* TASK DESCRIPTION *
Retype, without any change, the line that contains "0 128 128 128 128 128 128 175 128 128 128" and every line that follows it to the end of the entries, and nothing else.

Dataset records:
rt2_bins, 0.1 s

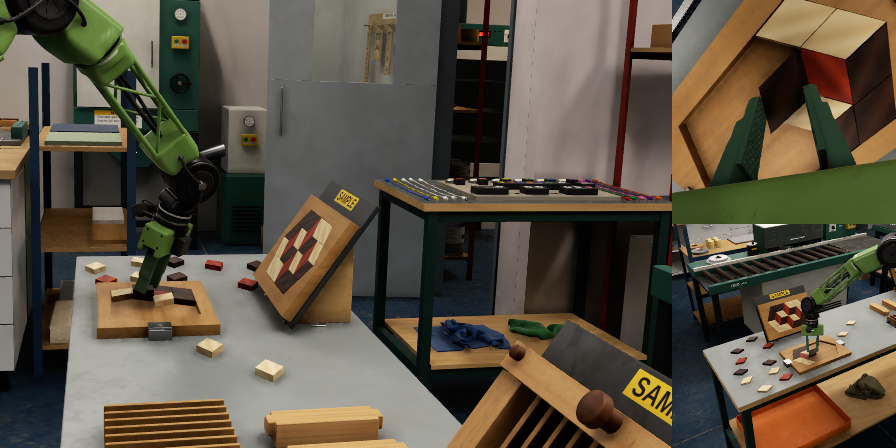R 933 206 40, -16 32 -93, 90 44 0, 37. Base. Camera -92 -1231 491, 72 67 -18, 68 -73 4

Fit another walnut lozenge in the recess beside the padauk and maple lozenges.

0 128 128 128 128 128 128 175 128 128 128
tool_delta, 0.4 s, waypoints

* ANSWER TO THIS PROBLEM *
0 128 128 128 128 128 128 175 128 128 128
tool_delta, 0.4 s, waypoints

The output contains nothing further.